After spending a bit more than four years toiling in the bowels of South Jersey Mortgage Company, learning the inside operations of mortgage banking, I was now going to be a loan solicitor. Within the year I was the number one salesperson, more than doubling what my raise would have been. I’ve had a life full of changes and challenges, but some things have not changed, and the lack of serious forward thinking to enable change disappoints me.
ACCEPT CHANGE
The purpose of letting you in on my first big unexpected life change is to let you know that I’m trained to be flexible, to accept change as part of my life. I am forced to think about it every day now that I’m working with managers and salespeople who need to acquire that skill. The pandemic has been earth shattering insofar as change happening quickly. WOW, I bet you didn’t expect that.
Let me ask you to consider changes that I see as key to the mortgage industry being able to thrive as change continues to proliferate our profession.
Zillow wants to put you out of business. Yet mortgage loan officers who are tied to a one-day-at-a-time business plan with no thought about tomorrow’s challenges are allowing the Zillows’ and their like to move forward even more rapidly. This shows a lack of professional business thinking in the mortgage brokerage industry.
Why do brokers need to depend on a big brother to protect them from themselves? The kerfuffle that has been recently wending through the mortgage brokerage industry is an anomaly that was totally unnecessary. It is because of the laziness of mortgage brokers to use the marketing tools they already possess. If mortgage brokers would just do their jobs and stay in touch with their clients, this whole sordid mess would not have occurred.
When are business owners who have purchased a companywide CRM going to realize how much business they are losing because of the lack of their loan originators and marketing people non-use of some of the most sophisticated intelligence gathering and business development tools at their disposal?
WORKING TOGETHER
When is there going to be cooperation between the many diverse mortgage organizations that profess to represent their membership going to sit at the same table and, for the benefit of the public, going to discuss those areas of law, rules and regulations that would forestall the government taking their incomes away from them?
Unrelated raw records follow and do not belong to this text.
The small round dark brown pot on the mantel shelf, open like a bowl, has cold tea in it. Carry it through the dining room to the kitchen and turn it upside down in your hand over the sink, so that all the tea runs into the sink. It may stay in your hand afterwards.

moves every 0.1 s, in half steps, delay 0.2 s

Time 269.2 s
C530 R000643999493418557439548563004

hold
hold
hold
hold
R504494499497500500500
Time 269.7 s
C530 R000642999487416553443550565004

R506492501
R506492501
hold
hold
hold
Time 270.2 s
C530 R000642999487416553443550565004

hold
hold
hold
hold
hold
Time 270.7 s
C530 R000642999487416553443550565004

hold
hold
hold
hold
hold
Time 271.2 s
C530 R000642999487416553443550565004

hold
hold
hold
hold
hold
Why didn’t those organizations see what the FHFA was thinking? Because the leaders don’t have think tanks to forestall attacks. When will this happen?
When are the leaders of our industry going to accept the innovations that computer power could bring to streamline and improve the mortgage process, so we can actually approve and close a mortgage in a matter of minutes?
Why hadn’t the more well healed national mortgage organizations been dealing with state legislators and overseers to allow e-closings? When the pandemic hit there were about 38 states that did not allow this sort of benefit to their citizens.
It has always seemed to me that the industry that I’ve been a part of for over 60 years is always behind, technologically, every other industry that I come in contact daily. When will it stop? When will there be leadership?